Sam worked just fine while she sang; he never minded her music, though one day he noted that she knew a lot of songs. And why did he not hear Sadie's songs at Sunday church?
"Because . . . ," Sadie had stammered, not sure how to explain the hundreds and thousands of songs to be learned and enjoyed in the world beyond their Amish faith. "Because they're not in the Ausbund," she had told him.
Sam seemed satisfied with her answer, but it shifted Sadie's thoughts to the Ausbund, a book published over four hundred years ago. There was no music printed in the book, only words, but the melodies had been passed down over generations. Was that the reason why music seemed to be part of her very soul? Even as a little baby she had been brought by her mamm and dat to Sunday services, where Vorsingers led the congregation in song. Over time, the German songs were carved into each person's heart.

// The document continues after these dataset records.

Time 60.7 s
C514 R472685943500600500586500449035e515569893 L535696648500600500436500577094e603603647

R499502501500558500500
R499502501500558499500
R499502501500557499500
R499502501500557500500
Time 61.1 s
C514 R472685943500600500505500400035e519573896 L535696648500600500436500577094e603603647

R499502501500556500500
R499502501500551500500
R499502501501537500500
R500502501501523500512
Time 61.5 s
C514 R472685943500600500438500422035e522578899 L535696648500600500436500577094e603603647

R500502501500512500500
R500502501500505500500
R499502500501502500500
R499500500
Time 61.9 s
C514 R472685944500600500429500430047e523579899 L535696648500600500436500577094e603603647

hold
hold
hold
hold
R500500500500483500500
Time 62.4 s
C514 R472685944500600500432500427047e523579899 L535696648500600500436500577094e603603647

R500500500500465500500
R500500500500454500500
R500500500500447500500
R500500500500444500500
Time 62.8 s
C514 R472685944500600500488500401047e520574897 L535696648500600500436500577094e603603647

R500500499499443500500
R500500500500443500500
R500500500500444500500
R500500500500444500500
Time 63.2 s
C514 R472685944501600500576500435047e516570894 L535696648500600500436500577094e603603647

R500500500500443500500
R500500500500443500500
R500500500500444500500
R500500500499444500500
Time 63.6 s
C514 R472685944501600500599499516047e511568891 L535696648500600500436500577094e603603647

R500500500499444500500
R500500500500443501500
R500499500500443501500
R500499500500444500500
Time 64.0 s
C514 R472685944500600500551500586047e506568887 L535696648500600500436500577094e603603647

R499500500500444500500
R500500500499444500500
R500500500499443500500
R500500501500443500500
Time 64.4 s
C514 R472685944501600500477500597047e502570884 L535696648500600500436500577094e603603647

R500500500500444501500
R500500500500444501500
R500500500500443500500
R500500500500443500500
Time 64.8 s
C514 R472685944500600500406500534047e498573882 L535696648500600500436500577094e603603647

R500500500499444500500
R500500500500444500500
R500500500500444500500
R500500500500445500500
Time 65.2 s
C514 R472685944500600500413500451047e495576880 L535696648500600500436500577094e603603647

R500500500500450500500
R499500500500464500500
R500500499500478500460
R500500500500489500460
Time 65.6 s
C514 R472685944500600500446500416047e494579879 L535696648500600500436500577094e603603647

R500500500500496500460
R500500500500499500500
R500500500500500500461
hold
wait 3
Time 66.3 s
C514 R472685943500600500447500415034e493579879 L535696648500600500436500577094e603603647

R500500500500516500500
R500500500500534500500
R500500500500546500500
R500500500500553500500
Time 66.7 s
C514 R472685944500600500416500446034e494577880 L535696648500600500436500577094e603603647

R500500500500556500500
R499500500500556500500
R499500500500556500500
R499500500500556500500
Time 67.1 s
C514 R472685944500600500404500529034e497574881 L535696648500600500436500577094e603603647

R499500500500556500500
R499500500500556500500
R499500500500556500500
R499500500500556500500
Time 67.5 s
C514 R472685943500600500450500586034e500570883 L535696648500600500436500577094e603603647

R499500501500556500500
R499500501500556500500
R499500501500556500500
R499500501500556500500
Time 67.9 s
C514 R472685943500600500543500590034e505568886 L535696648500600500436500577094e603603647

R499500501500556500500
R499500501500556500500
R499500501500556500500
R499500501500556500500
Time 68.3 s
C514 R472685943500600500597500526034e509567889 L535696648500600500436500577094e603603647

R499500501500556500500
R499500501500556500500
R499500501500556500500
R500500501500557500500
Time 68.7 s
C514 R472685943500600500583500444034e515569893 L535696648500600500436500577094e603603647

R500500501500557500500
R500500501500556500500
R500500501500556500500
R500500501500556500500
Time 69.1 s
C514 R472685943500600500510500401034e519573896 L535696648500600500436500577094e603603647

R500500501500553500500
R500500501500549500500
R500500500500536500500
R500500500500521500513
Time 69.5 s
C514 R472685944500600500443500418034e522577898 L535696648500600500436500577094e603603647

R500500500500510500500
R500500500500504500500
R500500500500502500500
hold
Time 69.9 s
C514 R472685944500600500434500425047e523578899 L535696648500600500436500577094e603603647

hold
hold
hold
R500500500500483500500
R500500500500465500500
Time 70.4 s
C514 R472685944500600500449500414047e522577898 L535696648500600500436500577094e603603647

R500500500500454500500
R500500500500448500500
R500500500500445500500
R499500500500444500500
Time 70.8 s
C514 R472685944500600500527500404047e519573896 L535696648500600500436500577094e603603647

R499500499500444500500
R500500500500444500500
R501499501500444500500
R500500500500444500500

Amish songs were very different from music in the Englisher world. Sung without an organ or piano accompanying it, an Amish song was slow and haunting. Sometimes it took more than fifteen minutes just to do three stanzas. Most of the songs in the Ausbund had been written by Anabaptists while they were prisoners in the dungeons of Passau Castle so very long ago, back in the 1500s. Amish songs were the music of her childhood, part of her heritage. Sadie believed they had unlocked the voice inside her and opened the door to her curiosity about music.